Par des mémoires en défense, enregistrés les 28 septembre 2022 et 2 avril 2024, la commune de Wervicq-Sud, représentée par Me Dubrulle, conclut au rejet de la requête et à ce qu’une somme de 3 000 euros soit mise à la charge de M. C… au titre des dispositions de l’article L. 761-1 du code de justice administrative.
Elle soutient que les moyens soulevés par le requérant ne sont pas fondés.
Vu les autres pièces du dossier.
Vu :
- le code de l’environnement ;
- le code de l’urbanisme ;
- l’arrêté du 24 juin 2008 précisant les critères de définition et de délimitation des zones humides en application des articles L. 214-7-1 et R. 211-108 du code de l’environnement ;
- le code de justice administrative.
Les parties ont été régulièrement averties du jour de l’audience.

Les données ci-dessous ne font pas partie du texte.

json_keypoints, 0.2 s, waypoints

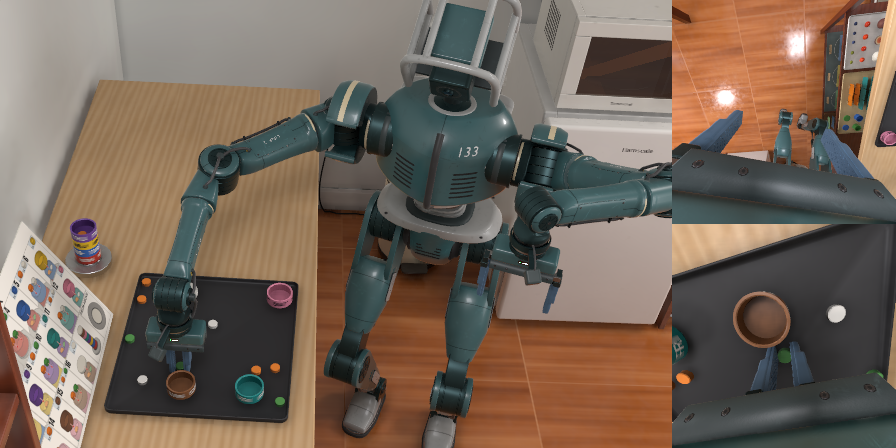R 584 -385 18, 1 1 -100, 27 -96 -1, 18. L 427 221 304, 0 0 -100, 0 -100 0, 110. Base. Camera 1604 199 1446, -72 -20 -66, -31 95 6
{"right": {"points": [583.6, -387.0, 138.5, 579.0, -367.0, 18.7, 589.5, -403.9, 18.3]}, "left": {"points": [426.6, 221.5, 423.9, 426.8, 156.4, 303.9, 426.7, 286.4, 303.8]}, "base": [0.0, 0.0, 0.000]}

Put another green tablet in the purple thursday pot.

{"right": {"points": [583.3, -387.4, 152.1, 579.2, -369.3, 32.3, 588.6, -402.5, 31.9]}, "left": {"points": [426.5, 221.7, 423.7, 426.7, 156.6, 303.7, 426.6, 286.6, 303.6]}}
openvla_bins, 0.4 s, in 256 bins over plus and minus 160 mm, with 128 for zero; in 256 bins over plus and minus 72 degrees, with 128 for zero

Ont été entendus au cours de l’audience publique :
- le rapport de Mme B…,
- les conclusions de Mme Bonhomme, rapporteure publique ;
- les observations de Me Hicter de la SCP Gros, Hicter, d’Halluin, représentant M. C…, et les observations de Me Blanco, représentant la commune de Wervicq-Sud.
Considérant ce qui suit :
1. M. C… souhaitant édifier une maison individuelle de plain-pied, avenue de la Fleur de Lin à Wervicq-Sud (59181), sur une parcelle cadastrée A 4703, a déposé le 27 décembre 2021, auprès de la commune de Wervicq-Sud, une demande de permis de construire à cet effet. Le terrain d’assiette du projet est issu d’un lotissement ayant fait l’objet d’une déclaration préalable le 9 juillet 2020, sous le n° DP 059656 20 M0026, à la suite de laquelle est née une décision de non-opposition. Par un arrêté du 18 janvier 2022, dont M. C… demande l’annulation, le maire de Wervicq-Sud a refusé de lui délivrer le permis de construire sollicité.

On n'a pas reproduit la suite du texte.